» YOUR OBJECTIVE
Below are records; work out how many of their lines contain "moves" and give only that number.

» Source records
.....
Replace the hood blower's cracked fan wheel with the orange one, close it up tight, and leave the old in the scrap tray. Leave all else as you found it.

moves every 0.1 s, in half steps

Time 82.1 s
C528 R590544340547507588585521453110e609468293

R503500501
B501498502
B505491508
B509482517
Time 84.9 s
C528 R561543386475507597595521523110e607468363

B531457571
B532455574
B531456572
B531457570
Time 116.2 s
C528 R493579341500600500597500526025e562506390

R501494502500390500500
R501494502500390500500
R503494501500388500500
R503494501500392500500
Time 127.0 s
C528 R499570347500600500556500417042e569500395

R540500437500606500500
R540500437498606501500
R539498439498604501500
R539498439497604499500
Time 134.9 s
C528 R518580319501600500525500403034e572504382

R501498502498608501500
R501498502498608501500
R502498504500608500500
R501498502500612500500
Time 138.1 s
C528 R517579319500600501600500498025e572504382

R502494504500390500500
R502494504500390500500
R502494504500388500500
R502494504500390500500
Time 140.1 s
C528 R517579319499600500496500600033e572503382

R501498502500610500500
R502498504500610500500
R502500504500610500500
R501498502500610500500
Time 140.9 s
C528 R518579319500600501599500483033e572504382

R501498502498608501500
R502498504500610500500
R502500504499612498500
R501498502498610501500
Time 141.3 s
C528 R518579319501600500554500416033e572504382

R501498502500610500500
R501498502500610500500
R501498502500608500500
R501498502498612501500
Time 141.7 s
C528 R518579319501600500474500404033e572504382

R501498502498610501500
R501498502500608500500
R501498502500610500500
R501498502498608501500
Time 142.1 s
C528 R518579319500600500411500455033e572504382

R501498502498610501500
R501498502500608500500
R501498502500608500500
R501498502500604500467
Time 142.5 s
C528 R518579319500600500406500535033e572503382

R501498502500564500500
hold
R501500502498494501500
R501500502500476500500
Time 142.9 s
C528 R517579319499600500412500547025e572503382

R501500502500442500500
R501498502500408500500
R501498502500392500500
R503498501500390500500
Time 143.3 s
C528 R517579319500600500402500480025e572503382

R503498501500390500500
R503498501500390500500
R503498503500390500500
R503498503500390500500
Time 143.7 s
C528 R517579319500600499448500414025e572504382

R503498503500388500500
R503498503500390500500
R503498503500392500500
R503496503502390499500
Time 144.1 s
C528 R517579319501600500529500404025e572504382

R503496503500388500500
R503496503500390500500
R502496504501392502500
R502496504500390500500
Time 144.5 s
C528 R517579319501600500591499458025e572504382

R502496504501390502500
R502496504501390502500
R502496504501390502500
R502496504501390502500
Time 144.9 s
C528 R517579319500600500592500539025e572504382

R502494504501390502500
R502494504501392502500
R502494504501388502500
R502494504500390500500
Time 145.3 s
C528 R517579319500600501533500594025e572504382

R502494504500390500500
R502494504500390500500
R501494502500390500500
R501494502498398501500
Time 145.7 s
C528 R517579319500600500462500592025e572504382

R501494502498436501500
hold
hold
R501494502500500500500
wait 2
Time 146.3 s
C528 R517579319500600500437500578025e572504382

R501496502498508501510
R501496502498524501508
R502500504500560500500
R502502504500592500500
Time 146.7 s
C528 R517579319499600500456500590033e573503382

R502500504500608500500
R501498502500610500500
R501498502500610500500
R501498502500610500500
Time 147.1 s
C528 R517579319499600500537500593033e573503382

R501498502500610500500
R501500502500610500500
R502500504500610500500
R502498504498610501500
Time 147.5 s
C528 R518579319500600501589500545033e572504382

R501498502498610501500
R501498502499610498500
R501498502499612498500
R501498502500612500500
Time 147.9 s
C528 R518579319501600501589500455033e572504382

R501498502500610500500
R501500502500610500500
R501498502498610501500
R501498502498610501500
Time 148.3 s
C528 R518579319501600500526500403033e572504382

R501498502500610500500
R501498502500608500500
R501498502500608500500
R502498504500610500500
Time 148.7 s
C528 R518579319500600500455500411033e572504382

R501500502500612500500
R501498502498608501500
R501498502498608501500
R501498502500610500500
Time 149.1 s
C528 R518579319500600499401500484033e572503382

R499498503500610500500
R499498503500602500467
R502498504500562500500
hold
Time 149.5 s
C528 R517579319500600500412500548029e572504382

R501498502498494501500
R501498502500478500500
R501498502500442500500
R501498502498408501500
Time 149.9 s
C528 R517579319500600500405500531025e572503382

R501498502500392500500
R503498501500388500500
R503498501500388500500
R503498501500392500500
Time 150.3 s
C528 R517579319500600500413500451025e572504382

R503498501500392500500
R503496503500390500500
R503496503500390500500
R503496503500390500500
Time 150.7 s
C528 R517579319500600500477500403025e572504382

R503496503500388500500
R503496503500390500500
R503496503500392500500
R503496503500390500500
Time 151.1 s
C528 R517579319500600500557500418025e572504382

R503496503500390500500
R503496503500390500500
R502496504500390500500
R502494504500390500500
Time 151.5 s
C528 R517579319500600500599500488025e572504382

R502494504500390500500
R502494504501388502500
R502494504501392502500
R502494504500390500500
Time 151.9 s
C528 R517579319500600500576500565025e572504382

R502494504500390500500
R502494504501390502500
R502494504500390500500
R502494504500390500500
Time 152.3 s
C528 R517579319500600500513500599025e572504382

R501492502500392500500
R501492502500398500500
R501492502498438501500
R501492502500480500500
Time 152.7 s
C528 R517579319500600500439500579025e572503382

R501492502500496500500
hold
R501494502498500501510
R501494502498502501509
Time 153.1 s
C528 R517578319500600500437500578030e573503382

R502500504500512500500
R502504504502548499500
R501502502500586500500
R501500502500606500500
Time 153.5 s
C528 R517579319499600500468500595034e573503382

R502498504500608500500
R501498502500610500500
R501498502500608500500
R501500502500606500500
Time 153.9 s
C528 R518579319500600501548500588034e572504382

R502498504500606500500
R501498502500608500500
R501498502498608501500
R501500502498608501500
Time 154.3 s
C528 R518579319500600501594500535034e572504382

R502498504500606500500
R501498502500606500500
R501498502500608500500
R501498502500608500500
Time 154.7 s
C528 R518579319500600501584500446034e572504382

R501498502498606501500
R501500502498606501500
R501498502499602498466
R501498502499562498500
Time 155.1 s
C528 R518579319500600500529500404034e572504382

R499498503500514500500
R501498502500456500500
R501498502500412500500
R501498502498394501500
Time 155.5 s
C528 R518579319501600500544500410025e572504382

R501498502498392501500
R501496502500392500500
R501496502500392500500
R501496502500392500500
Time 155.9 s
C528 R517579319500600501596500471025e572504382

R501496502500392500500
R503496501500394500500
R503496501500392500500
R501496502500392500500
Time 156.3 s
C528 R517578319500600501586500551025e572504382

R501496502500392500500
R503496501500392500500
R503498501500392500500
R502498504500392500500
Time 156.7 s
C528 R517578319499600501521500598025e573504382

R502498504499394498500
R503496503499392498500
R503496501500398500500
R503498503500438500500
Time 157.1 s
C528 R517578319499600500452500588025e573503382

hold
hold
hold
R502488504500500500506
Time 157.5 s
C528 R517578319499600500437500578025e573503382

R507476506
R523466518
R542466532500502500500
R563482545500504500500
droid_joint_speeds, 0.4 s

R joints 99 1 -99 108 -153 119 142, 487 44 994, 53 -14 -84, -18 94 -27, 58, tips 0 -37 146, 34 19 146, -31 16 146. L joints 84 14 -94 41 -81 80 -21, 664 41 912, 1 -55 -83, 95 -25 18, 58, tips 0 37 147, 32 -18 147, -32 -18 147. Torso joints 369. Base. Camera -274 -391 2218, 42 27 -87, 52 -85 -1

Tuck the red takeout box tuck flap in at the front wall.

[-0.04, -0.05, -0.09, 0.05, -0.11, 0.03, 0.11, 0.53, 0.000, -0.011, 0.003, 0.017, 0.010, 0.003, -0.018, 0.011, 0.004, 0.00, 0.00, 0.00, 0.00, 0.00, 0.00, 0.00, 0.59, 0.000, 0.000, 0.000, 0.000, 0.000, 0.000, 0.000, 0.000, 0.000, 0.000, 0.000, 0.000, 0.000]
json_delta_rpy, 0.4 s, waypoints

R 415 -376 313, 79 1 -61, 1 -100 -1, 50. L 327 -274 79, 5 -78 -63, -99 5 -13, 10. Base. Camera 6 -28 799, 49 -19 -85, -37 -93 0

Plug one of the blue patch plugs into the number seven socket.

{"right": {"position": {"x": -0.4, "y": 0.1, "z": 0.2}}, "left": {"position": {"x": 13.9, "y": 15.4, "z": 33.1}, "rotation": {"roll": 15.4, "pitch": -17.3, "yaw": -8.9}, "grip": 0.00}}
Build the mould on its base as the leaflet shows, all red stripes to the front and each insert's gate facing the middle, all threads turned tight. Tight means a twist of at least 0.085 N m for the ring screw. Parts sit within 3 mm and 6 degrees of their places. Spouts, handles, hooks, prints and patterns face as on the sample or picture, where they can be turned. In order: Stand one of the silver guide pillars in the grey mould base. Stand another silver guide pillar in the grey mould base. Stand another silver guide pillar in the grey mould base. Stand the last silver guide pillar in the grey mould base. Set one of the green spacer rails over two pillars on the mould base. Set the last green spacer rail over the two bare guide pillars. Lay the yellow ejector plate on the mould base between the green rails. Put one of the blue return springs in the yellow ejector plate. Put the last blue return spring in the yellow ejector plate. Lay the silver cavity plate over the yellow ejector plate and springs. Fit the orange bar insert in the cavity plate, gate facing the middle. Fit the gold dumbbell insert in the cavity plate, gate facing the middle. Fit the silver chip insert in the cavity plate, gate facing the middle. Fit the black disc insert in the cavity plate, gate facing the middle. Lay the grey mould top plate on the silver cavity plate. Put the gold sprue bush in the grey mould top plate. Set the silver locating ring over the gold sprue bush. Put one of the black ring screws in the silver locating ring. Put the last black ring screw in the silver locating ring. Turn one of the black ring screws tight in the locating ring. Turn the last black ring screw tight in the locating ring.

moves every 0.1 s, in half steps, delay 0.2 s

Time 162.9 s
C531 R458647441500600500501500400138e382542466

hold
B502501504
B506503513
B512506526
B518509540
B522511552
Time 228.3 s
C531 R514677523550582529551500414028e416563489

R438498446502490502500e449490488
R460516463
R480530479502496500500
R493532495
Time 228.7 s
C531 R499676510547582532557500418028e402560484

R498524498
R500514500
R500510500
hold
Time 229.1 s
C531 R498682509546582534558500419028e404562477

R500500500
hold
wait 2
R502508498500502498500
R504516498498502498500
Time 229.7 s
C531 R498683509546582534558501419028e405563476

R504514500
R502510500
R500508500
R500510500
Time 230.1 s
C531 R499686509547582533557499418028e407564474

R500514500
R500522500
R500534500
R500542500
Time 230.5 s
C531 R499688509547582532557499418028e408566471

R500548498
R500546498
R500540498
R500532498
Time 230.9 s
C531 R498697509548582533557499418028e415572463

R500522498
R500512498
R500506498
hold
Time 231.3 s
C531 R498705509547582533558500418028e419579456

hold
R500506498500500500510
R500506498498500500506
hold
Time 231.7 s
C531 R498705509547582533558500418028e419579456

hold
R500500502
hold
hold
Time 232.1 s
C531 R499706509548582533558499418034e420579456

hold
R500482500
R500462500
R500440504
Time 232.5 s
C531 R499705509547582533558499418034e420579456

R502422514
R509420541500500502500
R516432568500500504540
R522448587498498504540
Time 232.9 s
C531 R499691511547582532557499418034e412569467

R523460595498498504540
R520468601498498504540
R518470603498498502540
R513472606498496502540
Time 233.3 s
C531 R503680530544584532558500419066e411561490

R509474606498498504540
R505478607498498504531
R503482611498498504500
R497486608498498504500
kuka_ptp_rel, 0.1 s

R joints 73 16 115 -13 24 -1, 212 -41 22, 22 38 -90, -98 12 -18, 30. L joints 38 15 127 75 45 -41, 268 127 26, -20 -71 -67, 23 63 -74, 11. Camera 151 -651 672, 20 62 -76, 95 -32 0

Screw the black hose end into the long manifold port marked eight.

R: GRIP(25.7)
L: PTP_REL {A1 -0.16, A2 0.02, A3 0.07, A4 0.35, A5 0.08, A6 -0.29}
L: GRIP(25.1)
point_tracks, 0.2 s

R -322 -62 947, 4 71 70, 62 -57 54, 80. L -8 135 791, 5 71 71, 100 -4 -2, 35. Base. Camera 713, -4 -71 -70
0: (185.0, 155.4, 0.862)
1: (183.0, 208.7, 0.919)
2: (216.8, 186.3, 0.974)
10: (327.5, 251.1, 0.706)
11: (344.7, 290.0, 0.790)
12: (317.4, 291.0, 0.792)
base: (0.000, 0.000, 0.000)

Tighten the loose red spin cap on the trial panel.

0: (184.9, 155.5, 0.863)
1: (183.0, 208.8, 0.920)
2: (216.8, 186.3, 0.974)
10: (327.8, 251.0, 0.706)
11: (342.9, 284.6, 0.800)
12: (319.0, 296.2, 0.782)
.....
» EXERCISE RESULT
2